Ruthenium(II) Arene Complexes with Asymmetrical Guanidinate Ligands: Synthesis, Characterization, and Application in the Base-Free Catalytic Isomerization of Allylic Alcohols

The ruthenium­(II) arene dimer [{RuCl­(μ-Cl)­(η6-p-cymene)}2] readily reacted with 4 equiv of guanidines (iPrHN)2CNR (R = iPr (1a), 4-C6H4tBu (1b), 4-C6H4Br (1c), 2,4,6-C6H2Me3 (1d), 2,6-C6H3iPr2 (1e)) in toluene at room temperature to generate the mononuclear complexes [RuCl­{κ2N,N′-C­(NR)­(NiPr)­NHiPr}­(η6-p-cymene)] (2a–e) and the easily separable guanidinium chloride salts [(iPrHN)2C­(NHR)]­[Cl] (3a–e).
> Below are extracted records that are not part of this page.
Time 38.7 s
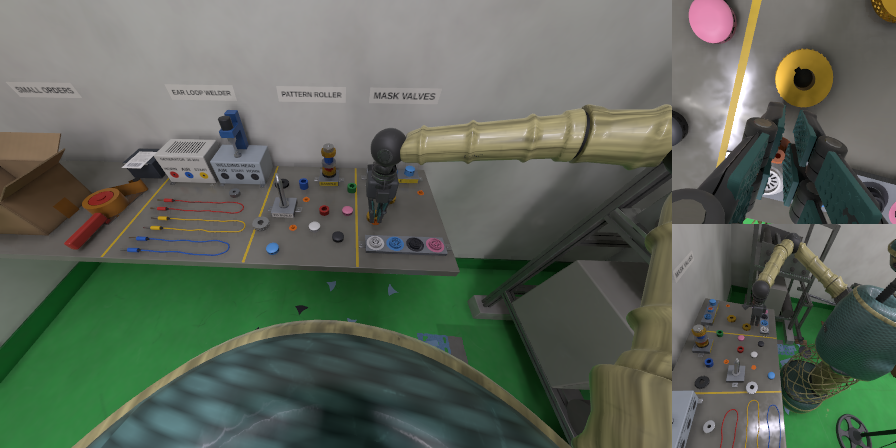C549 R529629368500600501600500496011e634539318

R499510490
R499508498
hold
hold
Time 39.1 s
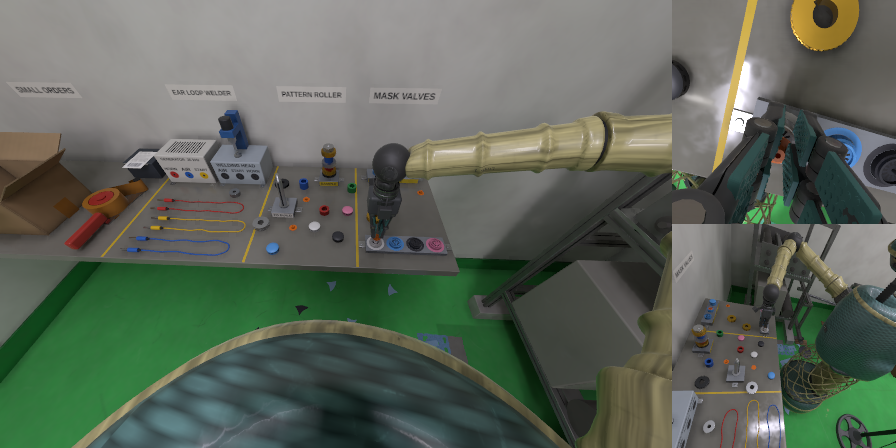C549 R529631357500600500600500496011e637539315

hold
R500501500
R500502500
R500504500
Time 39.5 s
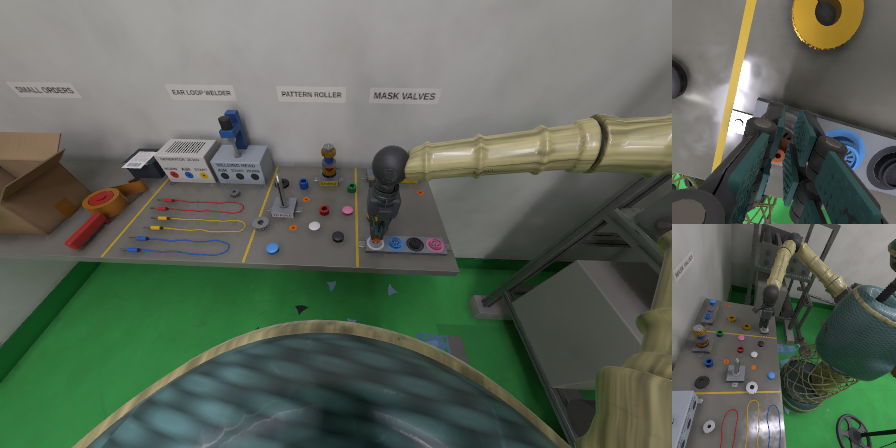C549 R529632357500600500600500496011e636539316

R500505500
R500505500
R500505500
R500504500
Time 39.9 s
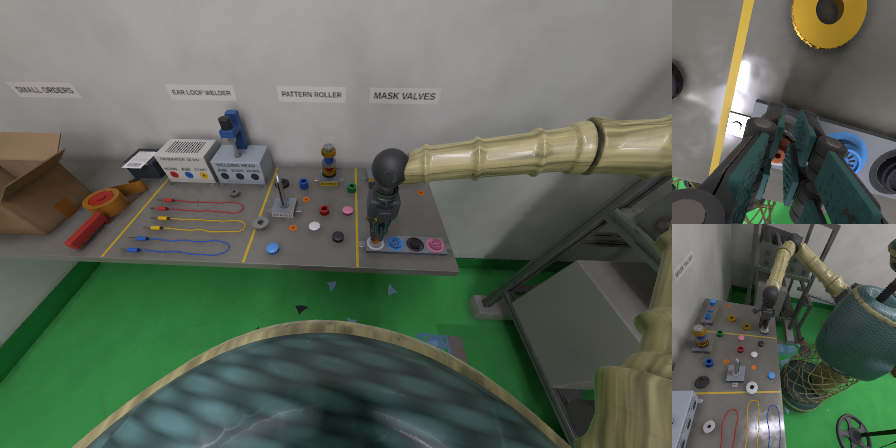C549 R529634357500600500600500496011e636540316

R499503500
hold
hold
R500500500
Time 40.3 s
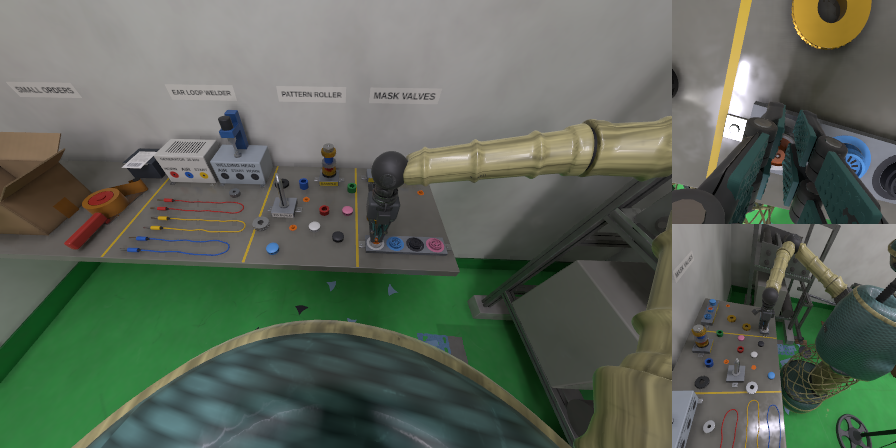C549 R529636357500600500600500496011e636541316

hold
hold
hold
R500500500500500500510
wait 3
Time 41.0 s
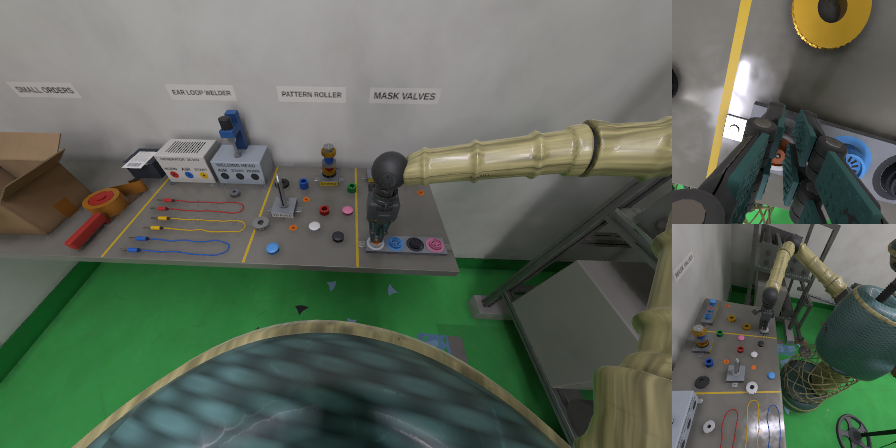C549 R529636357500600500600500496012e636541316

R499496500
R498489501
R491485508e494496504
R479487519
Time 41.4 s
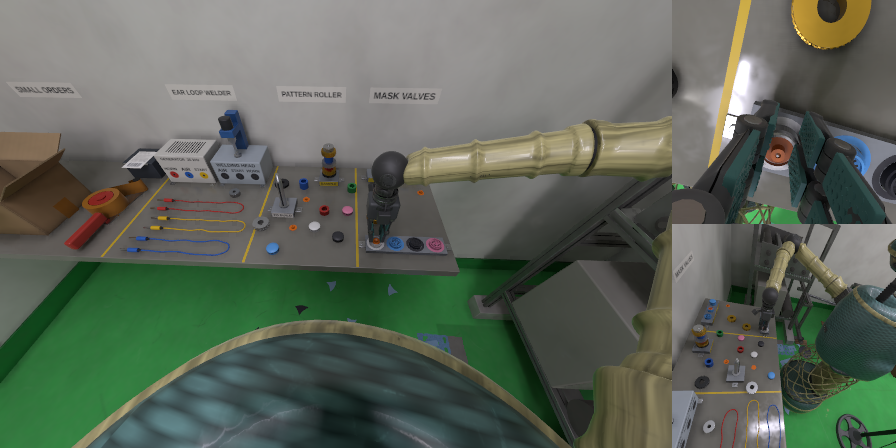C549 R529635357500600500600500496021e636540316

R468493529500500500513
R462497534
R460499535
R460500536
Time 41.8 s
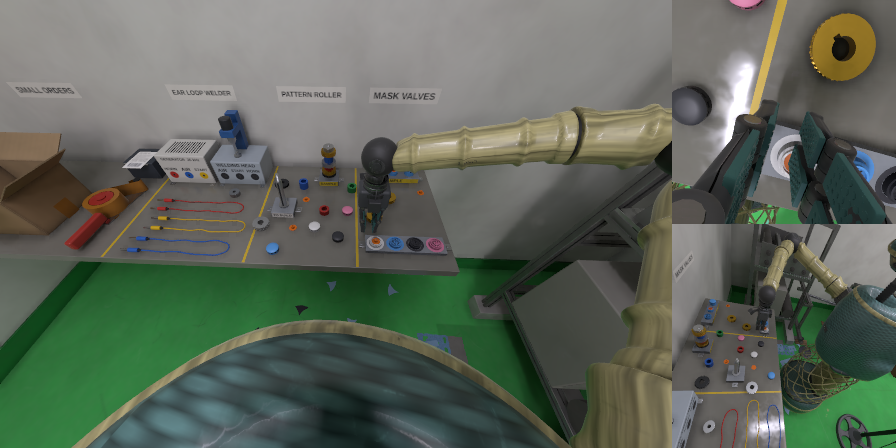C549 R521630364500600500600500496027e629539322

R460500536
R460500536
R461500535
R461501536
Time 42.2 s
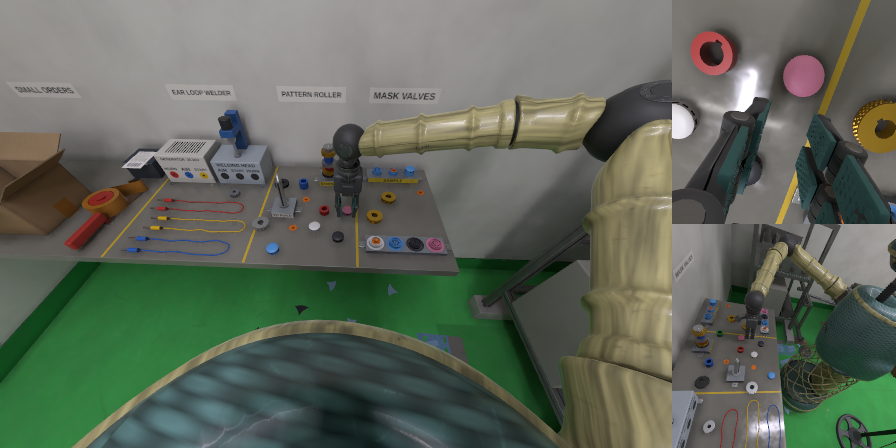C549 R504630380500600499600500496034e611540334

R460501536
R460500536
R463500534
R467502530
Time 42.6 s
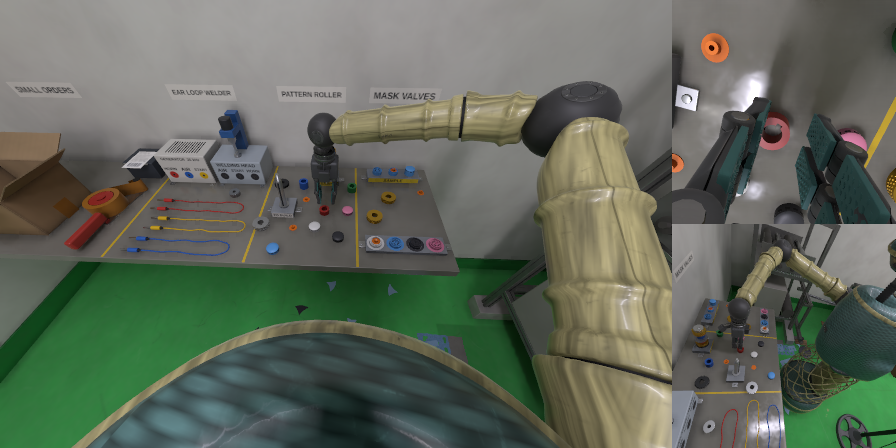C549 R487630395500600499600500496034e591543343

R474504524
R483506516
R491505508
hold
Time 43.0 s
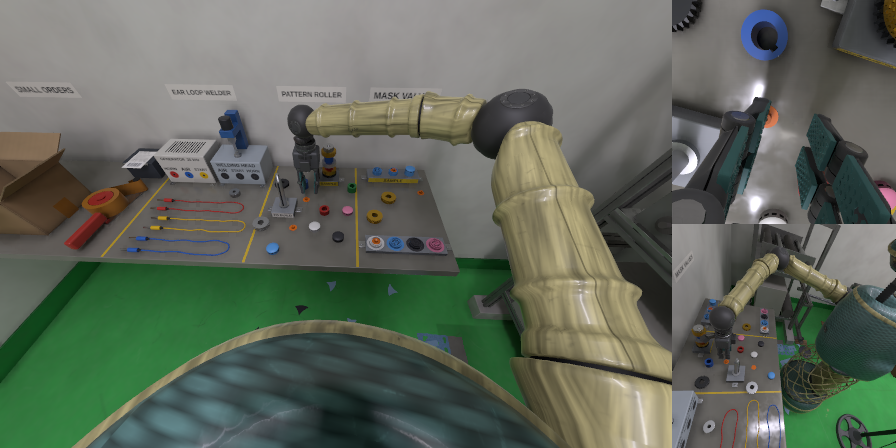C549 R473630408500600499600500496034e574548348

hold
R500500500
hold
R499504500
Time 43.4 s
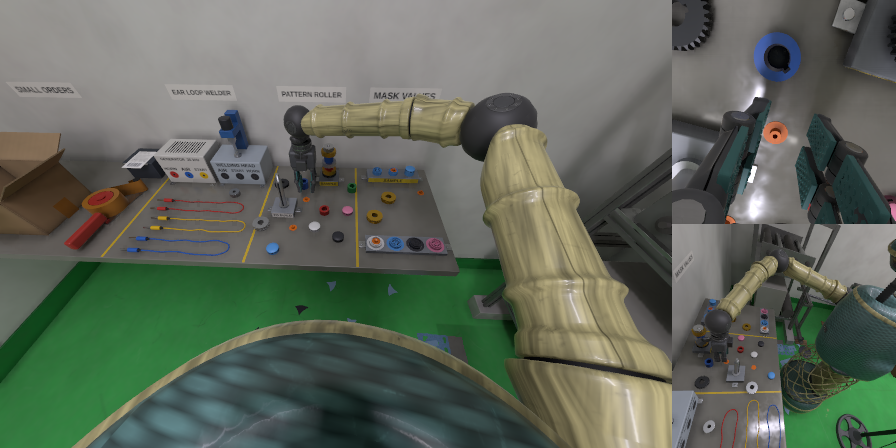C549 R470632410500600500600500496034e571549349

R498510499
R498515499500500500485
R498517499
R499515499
Compounds 2a–e and 3a–e were fully characterized by elemental analysis and IR and NMR spectroscopy. The structures of [RuCl­{κ2N,N′-C­(NiPr)2NHiPr}­(η6-p-cymene)] (2a) and [RuCl­{κ2N,N′-C­(N-4-C6H4tBu)­(NiPr)­NHiPr}­(η6-p-cymene)] (2b) were also determined by X-ray diffraction analysis. Regardless of the steric requirements of the aromatic substituents, a nonsymmetric coordination of the guanidinate anions in 2b–e was observed, in complete accord with theoretical calculations (DFT) on the corresponding [RuCl­{κ2N,N′-C­(NR)­(NiPr)-NHiPr}­(η6-p-cymene)] and [RuCl­{κ2N,N′-C­(NiPr)2NHR}­(η6-p-cymene)] models. Remarkably, complexes 2a–e were active catalysts for the redox isomerization of allylic alcohols in the absence of base, which represents the first catalytic application known for ruthenium guanidinate species.